Das Geschlecht von Honigbienen wird nicht wie beim Menschen durch X-Y Chromosomen, sondern anhand der Kombinationen von Varianten eines einzigen Gens bestimmt. Jetzt berichten Wissenschaftler in der aktuellen Online-Ausgabe von „Nature“ über eine weitere, neu entdeckte Schlüsselkomponente der komplementären Geschlechtsbestimmung: das feminizer-Gen (fem).
In Bienenvölkern existieren über 15 Varianten des so genannten „complementary sex determiners“ (csd).
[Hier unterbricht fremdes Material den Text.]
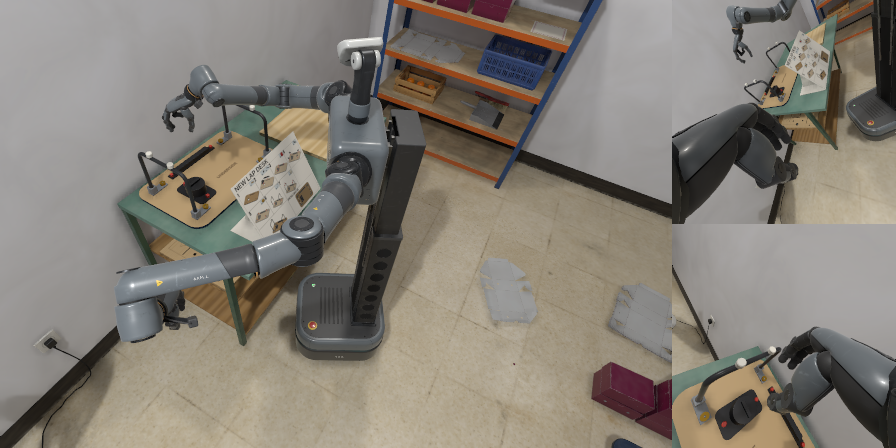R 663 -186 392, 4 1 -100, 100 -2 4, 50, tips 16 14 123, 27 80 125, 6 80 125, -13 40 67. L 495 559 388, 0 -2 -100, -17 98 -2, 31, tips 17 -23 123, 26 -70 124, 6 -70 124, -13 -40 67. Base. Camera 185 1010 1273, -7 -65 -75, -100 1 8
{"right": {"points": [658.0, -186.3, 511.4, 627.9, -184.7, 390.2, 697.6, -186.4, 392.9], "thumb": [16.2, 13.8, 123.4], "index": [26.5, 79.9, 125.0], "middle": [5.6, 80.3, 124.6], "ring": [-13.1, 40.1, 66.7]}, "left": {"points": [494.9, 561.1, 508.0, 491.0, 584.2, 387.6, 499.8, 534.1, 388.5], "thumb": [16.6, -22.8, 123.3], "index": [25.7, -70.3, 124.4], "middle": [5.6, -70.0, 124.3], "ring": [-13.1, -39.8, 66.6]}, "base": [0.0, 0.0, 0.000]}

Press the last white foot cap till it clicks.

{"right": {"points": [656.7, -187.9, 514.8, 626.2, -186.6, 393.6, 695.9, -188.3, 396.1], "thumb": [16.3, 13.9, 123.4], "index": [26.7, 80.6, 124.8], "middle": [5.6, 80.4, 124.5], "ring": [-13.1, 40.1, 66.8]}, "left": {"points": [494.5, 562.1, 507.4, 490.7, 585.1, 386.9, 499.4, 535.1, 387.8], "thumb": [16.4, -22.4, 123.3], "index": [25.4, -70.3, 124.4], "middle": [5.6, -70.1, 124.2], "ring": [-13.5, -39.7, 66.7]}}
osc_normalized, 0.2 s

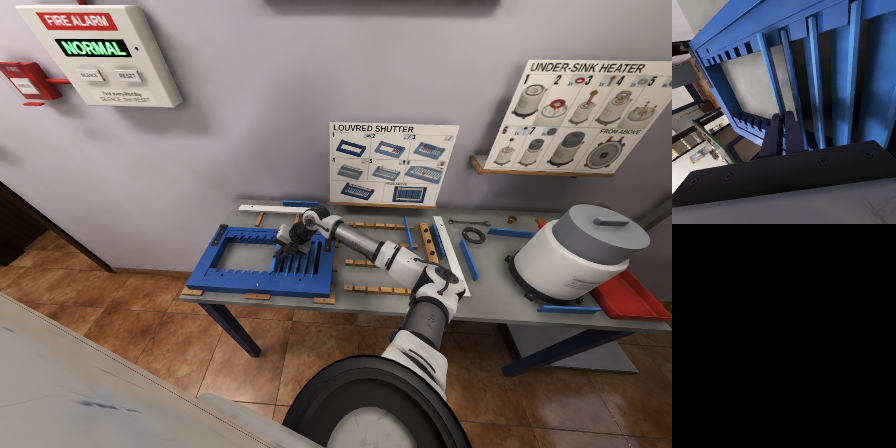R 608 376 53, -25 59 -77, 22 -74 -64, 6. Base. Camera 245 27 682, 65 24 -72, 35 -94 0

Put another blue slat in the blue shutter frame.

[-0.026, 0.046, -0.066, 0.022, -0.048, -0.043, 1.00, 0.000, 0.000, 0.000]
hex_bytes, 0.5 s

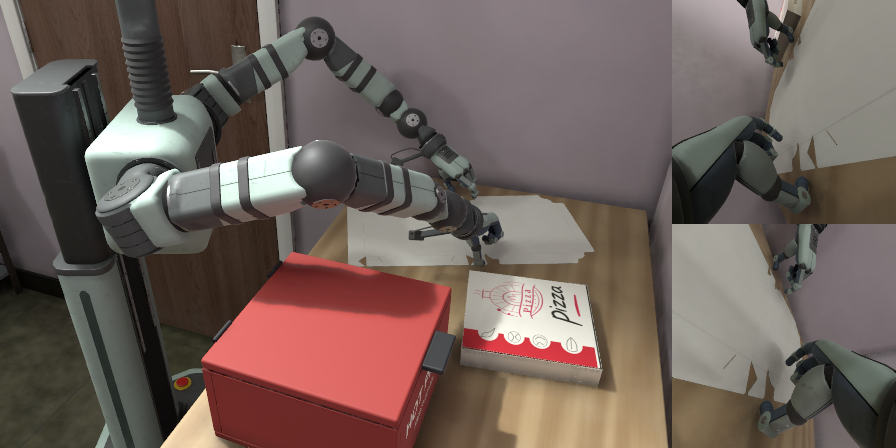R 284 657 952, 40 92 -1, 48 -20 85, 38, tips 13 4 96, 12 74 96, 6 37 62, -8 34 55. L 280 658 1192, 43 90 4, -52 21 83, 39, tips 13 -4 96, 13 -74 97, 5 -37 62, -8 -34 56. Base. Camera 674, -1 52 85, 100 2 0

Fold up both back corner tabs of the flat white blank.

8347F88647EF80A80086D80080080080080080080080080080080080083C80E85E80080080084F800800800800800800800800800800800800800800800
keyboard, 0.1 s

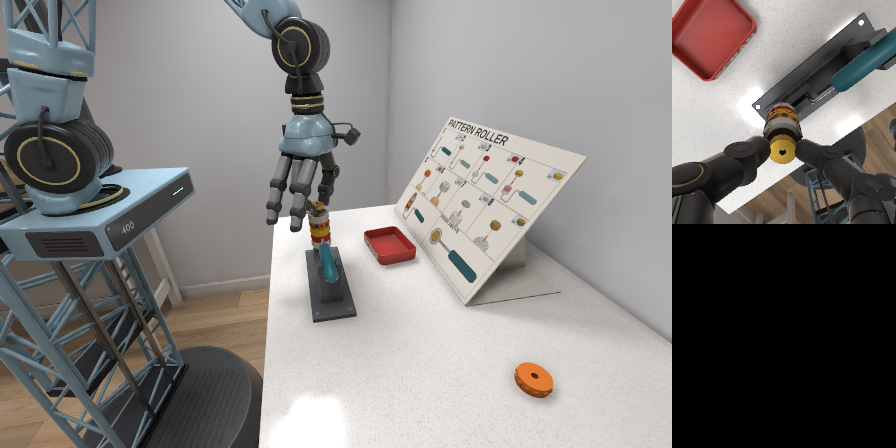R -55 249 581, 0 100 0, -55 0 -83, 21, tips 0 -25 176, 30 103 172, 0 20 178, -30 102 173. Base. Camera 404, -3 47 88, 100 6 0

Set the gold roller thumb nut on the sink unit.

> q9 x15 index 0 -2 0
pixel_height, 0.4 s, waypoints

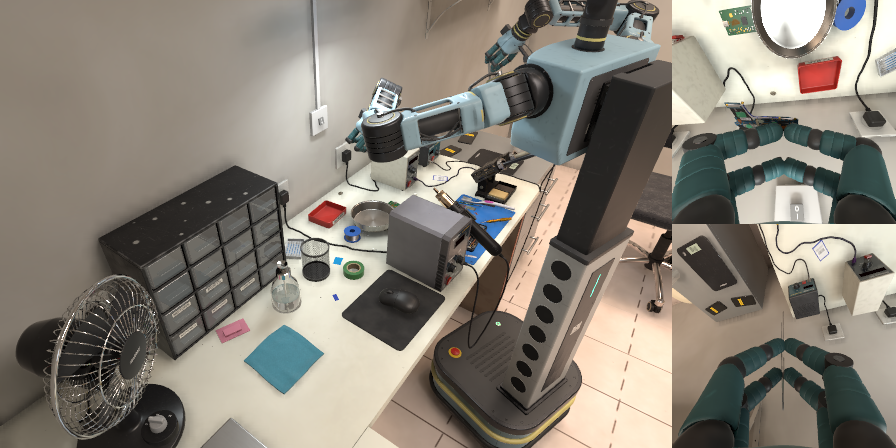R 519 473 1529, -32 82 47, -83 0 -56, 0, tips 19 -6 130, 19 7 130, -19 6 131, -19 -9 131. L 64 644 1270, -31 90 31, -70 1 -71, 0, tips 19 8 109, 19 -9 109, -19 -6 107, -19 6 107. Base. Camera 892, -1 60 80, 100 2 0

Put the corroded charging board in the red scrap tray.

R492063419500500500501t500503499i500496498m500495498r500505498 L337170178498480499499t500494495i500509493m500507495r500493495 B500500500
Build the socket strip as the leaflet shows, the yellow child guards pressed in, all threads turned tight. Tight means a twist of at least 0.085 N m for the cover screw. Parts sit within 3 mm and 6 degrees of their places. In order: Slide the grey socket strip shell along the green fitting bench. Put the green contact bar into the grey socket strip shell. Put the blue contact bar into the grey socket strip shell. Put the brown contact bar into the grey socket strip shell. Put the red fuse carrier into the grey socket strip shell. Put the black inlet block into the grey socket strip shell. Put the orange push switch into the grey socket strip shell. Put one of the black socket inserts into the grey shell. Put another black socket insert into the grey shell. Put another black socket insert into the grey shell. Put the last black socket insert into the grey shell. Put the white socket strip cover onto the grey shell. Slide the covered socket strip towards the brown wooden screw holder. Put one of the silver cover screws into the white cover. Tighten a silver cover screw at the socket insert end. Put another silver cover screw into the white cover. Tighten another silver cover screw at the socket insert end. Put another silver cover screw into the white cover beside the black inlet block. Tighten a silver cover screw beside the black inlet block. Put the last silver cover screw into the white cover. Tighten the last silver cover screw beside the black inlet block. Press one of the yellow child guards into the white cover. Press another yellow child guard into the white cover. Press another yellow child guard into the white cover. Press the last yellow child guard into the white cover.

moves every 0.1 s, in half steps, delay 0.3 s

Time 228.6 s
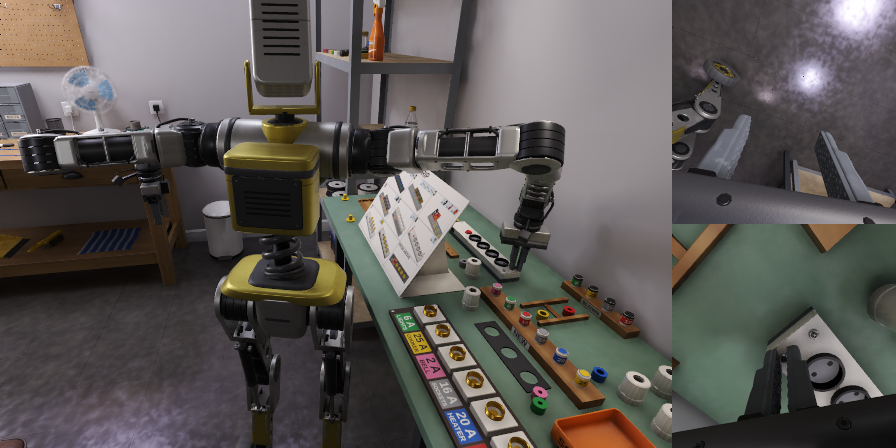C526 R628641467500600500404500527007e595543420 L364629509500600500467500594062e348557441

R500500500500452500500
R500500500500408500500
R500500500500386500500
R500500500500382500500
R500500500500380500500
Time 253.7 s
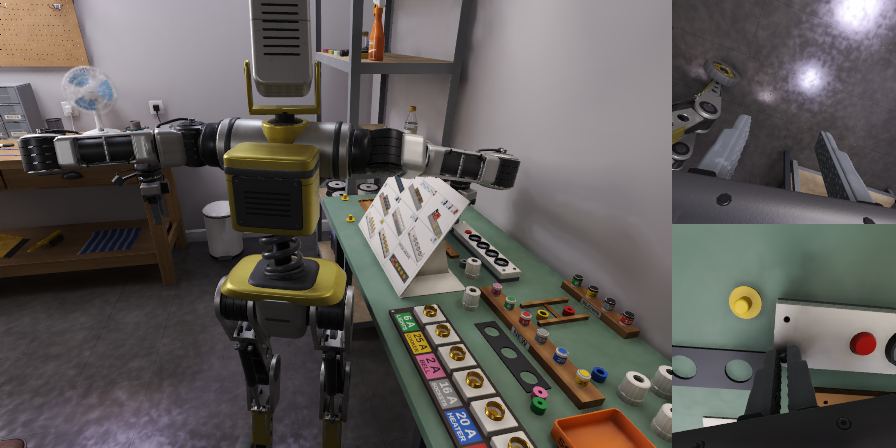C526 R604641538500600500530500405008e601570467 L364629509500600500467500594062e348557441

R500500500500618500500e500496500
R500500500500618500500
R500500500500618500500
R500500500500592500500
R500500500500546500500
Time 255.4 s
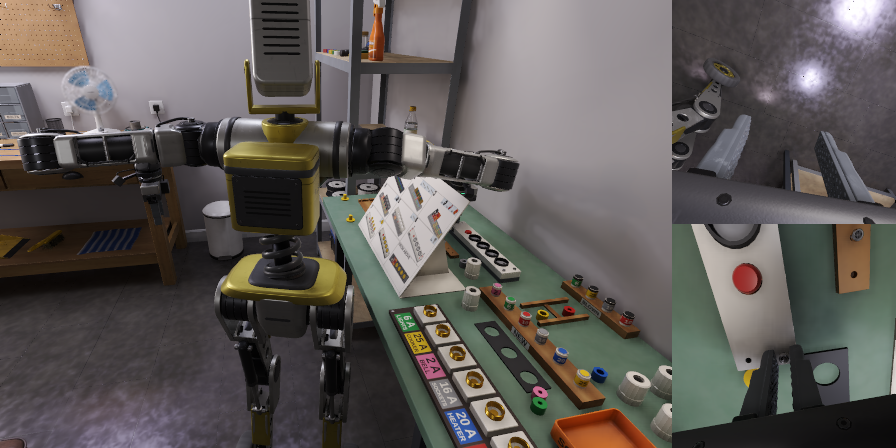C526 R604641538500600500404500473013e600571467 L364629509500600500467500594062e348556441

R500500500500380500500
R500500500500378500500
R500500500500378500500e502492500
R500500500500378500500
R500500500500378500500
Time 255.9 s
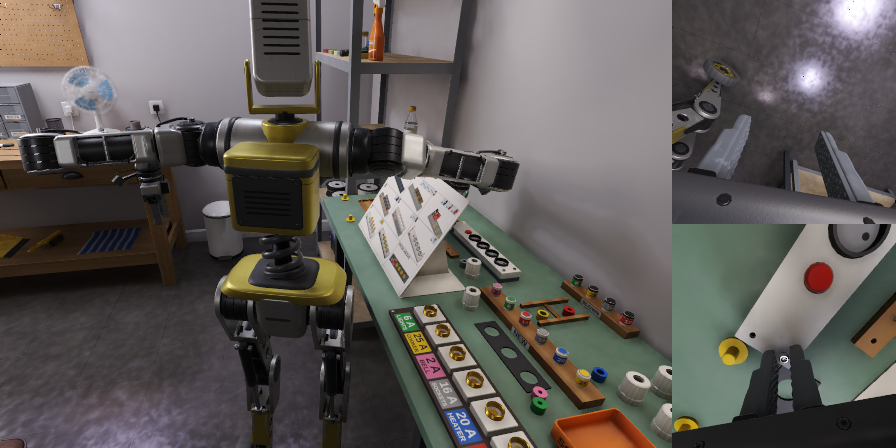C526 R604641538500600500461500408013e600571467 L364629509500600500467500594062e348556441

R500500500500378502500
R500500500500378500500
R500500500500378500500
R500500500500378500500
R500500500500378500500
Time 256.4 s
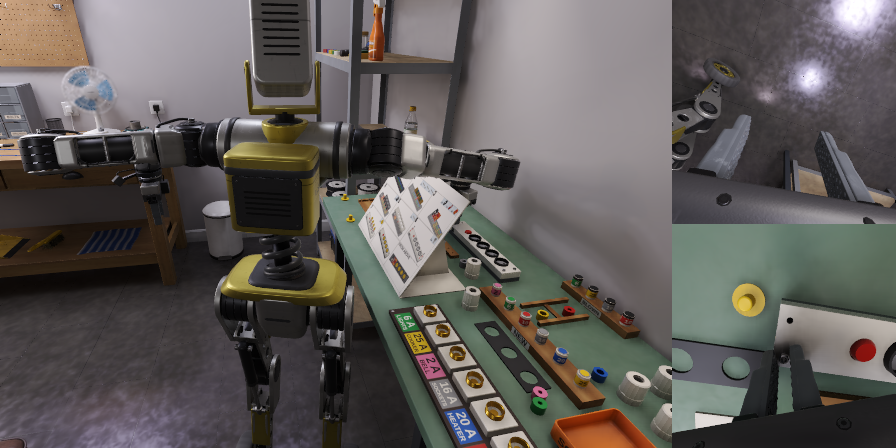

Gleich einem Spiel mit zwei Würfeln erzeugen gleiche Zahlen bzw. Varianten Männchen, ungleiche Zahlen Varianten Weibchen. Die Entschlüsselung der komplementären Geschlechtsbestimmung der Honigbiene begann bereits vor mehr als 150 Jahren durch den oberschlesischen Pfarrer Johann Dzierzon, der ein Zeitgenosse von Gregor Mendel war.
Das unter Federführung von Wissenschaftlern der Universität Düsseldorf um Martin Hasselmann, Tanja Gempe, Marianne Otte und Professor Martin Beye identifizierte fem-Gen wird nun für die weibliche Entwicklung gebraucht und liegt in direkter Nachbarschaft zum csd-Gen. Es übersetzt dabei die komplexe Information der über 15 verschiedenen csd-Varianten in eine binäre Aktivität: Weibchen haben ein funktionstüchtiges, Männchen besitzen ein funktionsloses fem-Genprodukt.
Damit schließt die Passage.